Math 132B

Class 25

Situation

Two numerical variables
What kind of association is there between them?
Lots of possibilities
First resource: scatterplot!

Example 1

Positive linear association

Example 2

Positive linear association, much weaker

Example 3

Strong negative linear association

Example 4

Non-linear association

Example 5

Non-linear association

Example 6

Unclear (very weak linear) association

Example 7

No association, or very weak association

Strength of Linear association

\(\overline{x} = 4.0508382\), \(\overline{y} = 7.9387814\)

Quadrants

General case

Not quite there yet

Mean of \((x- \overline{x})(y - \overline{y})\):

Set a: 1.478

Set b: 4.903

How to fix this problem?

Trying to use the mean of \((x - \overline{x})(y - \overline{y})\) to measure strength of correlation.
Two data sets with similar amount of “scatter” give us very different results: the data set with larger spread has larger deviations.
How do we measure spread?

Standard deviations:
- Set a: \(s_x = 1.4764001\) and \(s_y = 1.0384449\)
- Set b: \(s_x = 2.6967296\) and \(s_y = 1.8826342\)
An idea: divide each of the deviations by the corresponding standard deviation!
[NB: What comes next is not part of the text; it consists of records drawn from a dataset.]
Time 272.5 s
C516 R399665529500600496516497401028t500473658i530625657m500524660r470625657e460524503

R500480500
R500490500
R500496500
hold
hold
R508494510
\[\text{Mean of } \frac{x - \overline{x}}{s_x} \frac{y - \overline{y}}{s_y}\]

Almost there

Mean of \(\frac{x- \overline{x}}{s_x}\frac{y - \overline{y}}{s_y}\):

Set a: 0.964

Set b: 0.966

Last (optional) adjustment

Mean of \(\frac{x- \overline{x}}{s_x}\frac{y - \overline{y}}{s_y}\):

\[\frac{1}{n}\sum\frac{x- \overline{x}}{s_x}\frac{y - \overline{y}}{s_y}\]
Small change to improve estimate properties:

\[\frac{1}{\color{red}{n-1}}\sum\frac{x- \overline{x}}{s_x}\frac{y - \overline{y}}{s_y}\]
Correlation coefficient \(r\)

Strong positive correlation

\(r = 0.995\)

Strong negative correlation

\(r = -0.993\)

Weak positive correlation

\(r = 0.611\)

Weak negative correlation

\(r = -0.672\)

Very weak positive correlation

\(r = 0.561\)

Very weak negative correlation

\(r = -0.391\)

No association

\(r = 0.003\)

Nonlinear association

Correlation coefficient not useful!

Perfect positive correlation

\(r = 1\)

Perfect negative correlation

\(r = -1\)

Strength of Linear association

Not applicable if the scatterplot shows a nonlinear association!
Use only if scatterplot shows a linear association or no clear association
Start by moving data so that the point \((0,0)\) is in the center (subtracting means): \(x - \overline{x}\) and \(y - \overline{y}\).
Multiply together and calculate the “mean”
To compensate for different spreads, divide by both standard deviations

Pearson’s correlation coefficient

\[r = \frac{\text{mean}((x - \overline{x})\cdot (y - \overline{y}))}{\sigma_x\cdot\sigma_y}\]

where:

\(\overline{x}\) is the sample mean of the \(x\) variable
\(\overline{y}\) is the sample mean of the \(y\) variable
\(\sigma_x\) is the sample standard deviation of the \(x\) variable
\(\sigma_y\) is the sample standard deviation of the \(y\) variable

In R: cor(x,y) or cor(y ~ x, data = ...)

Properties:

Between \(-1\) and \(1\)
\(r > 0\) indicate positive correlation
\(r < 0\) indicates negative correlation
if \(\left\lvert r\right\rvert\) is larger, it means stronger correlation

Hypothesis testing

Population correlation coefficient is denoted \(\rho\) (rho).
\(H_0\): There is no correlation (\(\rho = 0\)).
\(H_A\): There is a (positive, negative) correlation (\(\rho \neq (>, <) 0\)).
We have a sample with correlation coefficient \(r\), we want to know if it is a strong enough evidence to reject \(H_0\).

Permutation test!

T-test for correlation

We can also calculate a t-statistic:

\[t = r\sqrt{\frac{n-2}{1-r^2}}\]

This has t-distribution with \(n-2\) degrees of freedom.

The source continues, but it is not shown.